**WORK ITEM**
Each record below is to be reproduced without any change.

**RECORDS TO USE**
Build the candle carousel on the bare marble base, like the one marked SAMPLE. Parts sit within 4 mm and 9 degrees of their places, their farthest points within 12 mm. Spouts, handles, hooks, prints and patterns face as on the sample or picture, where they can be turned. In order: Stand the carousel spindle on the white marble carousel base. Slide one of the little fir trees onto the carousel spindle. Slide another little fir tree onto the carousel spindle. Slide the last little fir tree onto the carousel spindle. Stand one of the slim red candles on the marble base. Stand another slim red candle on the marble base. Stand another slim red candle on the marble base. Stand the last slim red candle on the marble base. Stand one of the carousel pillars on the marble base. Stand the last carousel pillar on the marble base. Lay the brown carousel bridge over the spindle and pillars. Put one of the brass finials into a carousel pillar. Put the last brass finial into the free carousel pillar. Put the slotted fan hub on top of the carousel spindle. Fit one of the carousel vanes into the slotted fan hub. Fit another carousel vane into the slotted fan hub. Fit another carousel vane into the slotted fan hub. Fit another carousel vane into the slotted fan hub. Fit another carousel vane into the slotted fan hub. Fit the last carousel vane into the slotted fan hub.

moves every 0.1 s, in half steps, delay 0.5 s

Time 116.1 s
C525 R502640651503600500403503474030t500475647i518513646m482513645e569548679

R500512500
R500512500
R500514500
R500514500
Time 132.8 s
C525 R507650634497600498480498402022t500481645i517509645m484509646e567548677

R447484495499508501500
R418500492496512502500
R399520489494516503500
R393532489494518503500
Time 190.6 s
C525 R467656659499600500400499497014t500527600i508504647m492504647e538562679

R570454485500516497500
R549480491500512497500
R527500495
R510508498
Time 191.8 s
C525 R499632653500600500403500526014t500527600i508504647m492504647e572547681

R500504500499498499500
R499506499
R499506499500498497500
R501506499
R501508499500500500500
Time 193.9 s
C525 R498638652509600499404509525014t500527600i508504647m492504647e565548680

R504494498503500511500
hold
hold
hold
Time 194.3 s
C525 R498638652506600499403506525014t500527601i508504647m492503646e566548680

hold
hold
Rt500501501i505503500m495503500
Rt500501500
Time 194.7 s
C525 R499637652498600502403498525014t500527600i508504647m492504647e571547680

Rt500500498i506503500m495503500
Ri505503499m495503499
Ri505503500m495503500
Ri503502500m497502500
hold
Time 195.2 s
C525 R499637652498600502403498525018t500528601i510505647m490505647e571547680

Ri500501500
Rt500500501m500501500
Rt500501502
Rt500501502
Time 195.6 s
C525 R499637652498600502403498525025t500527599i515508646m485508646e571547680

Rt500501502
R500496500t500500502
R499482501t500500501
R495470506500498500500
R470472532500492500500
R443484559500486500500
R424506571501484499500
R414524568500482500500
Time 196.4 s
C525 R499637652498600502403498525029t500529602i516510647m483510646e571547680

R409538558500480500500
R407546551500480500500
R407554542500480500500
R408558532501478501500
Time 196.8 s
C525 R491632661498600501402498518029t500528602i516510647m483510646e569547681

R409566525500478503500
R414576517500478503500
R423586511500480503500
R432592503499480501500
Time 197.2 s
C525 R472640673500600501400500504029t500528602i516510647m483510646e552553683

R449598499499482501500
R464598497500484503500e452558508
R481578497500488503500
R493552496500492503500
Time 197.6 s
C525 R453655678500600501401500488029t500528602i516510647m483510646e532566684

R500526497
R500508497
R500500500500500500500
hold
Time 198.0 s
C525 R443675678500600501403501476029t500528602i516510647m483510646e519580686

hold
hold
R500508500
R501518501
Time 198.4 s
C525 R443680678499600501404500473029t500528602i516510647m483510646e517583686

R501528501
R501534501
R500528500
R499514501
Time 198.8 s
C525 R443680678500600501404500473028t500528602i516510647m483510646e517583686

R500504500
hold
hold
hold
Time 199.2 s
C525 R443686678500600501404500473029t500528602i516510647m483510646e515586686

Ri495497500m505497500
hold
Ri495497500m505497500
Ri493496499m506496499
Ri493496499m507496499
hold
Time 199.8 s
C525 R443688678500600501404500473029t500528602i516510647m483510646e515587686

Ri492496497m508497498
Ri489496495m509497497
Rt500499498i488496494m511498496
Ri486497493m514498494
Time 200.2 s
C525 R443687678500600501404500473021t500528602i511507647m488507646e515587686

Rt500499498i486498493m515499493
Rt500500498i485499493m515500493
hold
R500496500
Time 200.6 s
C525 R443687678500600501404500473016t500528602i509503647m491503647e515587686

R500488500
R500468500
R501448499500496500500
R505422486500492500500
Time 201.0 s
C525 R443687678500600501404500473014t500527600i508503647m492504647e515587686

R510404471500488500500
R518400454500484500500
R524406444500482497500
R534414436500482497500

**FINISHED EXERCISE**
Build the candle carousel on the bare marble base, like the one marked SAMPLE. Parts sit within 4 mm and 9 degrees of their places, their farthest points within 12 mm. Spouts, handles, hooks, prints and patterns face as on the sample or picture, where they can be turned. In order: Stand the carousel spindle on the white marble carousel base. Slide one of the little fir trees onto the carousel spindle. Slide another little fir tree onto the carousel spindle. Slide the last little fir tree onto the carousel spindle. Stand one of the slim red candles on the marble base. Stand another slim red candle on the marble base. Stand another slim red candle on the marble base. Stand the last slim red candle on the marble base. Stand one of the carousel pillars on the marble base. Stand the last carousel pillar on the marble base. Lay the brown carousel bridge over the spindle and pillars. Put one of the brass finials into a carousel pillar. Put the last brass finial into the free carousel pillar. Put the slotted fan hub on top of the carousel spindle. Fit one of the carousel vanes into the slotted fan hub. Fit another carousel vane into the slotted fan hub. Fit another carousel vane into the slotted fan hub. Fit another carousel vane into the slotted fan hub. Fit another carousel vane into the slotted fan hub. Fit the last carousel vane into the slotted fan hub.

moves every 0.1 s, in half steps, delay 0.5 s

Time 116.1 s
C525 R502640651503600500403503474030t500475647i518513646m482513645e569548679

R500512500
R500512500
R500514500
R500514500
Time 132.8 s
C525 R507650634497600498480498402022t500481645i517509645m484509646e567548677

R447484495499508501500
R418500492496512502500
R399520489494516503500
R393532489494518503500
Time 190.6 s
C525 R467656659499600500400499497014t500527600i508504647m492504647e538562679

R570454485500516497500
R549480491500512497500
R527500495
R510508498
Time 191.8 s
C525 R499632653500600500403500526014t500527600i508504647m492504647e572547681

R500504500499498499500
R499506499
R499506499500498497500
R501506499
R501508499500500500500
Time 193.9 s
C525 R498638652509600499404509525014t500527600i508504647m492504647e565548680

R504494498503500511500
hold
hold
hold
Time 194.3 s
C525 R498638652506600499403506525014t500527601i508504647m492503646e566548680

hold
hold
Rt500501501i505503500m495503500
Rt500501500
Time 194.7 s
C525 R499637652498600502403498525014t500527600i508504647m492504647e571547680

Rt500500498i506503500m495503500
Ri505503499m495503499
Ri505503500m495503500
Ri503502500m497502500
hold
Time 195.2 s
C525 R499637652498600502403498525018t500528601i510505647m490505647e571547680

Ri500501500
Rt500500501m500501500
Rt500501502
Rt500501502
Time 195.6 s
C525 R499637652498600502403498525025t500527599i515508646m485508646e571547680

Rt500501502
R500496500t500500502
R499482501t500500501
R495470506500498500500
R470472532500492500500
R443484559500486500500
R424506571501484499500
R414524568500482500500
Time 196.4 s
C525 R499637652498600502403498525029t500529602i516510647m483510646e571547680

R409538558500480500500
R407546551500480500500
R407554542500480500500
R408558532501478501500
Time 196.8 s
C525 R491632661498600501402498518029t500528602i516510647m483510646e569547681

R409566525500478503500
R414576517500478503500
R423586511500480503500
R432592503499480501500
Time 197.2 s
C525 R472640673500600501400500504029t500528602i516510647m483510646e552553683

R449598499499482501500
R464598497500484503500e452558508
R481578497500488503500
R493552496500492503500
Time 197.6 s
C525 R453655678500600501401500488029t500528602i516510647m483510646e532566684

R500526497
R500508497
R500500500500500500500
hold
Time 198.0 s
C525 R443675678500600501403501476029t500528602i516510647m483510646e519580686

hold
hold
R500508500
R501518501
Time 198.4 s
C525 R443680678499600501404500473029t500528602i516510647m483510646e517583686

R501528501
R501534501
R500528500
R499514501
Time 198.8 s
C525 R443680678500600501404500473028t500528602i516510647m483510646e517583686

R500504500
hold
hold
hold
Time 199.2 s
C525 R443686678500600501404500473029t500528602i516510647m483510646e515586686

Ri495497500m505497500
hold
Ri495497500m505497500
Ri493496499m506496499
Ri493496499m507496499
hold
Time 199.8 s
C525 R443688678500600501404500473029t500528602i516510647m483510646e515587686

Ri492496497m508497498
Ri489496495m509497497
Rt500499498i488496494m511498496
Ri486497493m514498494
Time 200.2 s
C525 R443687678500600501404500473021t500528602i511507647m488507646e515587686

Rt500499498i486498493m515499493
Rt500500498i485499493m515500493
hold
R500496500
Time 200.6 s
C525 R443687678500600501404500473016t500528602i509503647m491503647e515587686

R500488500
R500468500
R501448499500496500500
R505422486500492500500
Time 201.0 s
C525 R443687678500600501404500473014t500527600i508503647m492504647e515587686

R510404471500488500500
R518400454500484500500
R524406444500482497500
R534414436500482497500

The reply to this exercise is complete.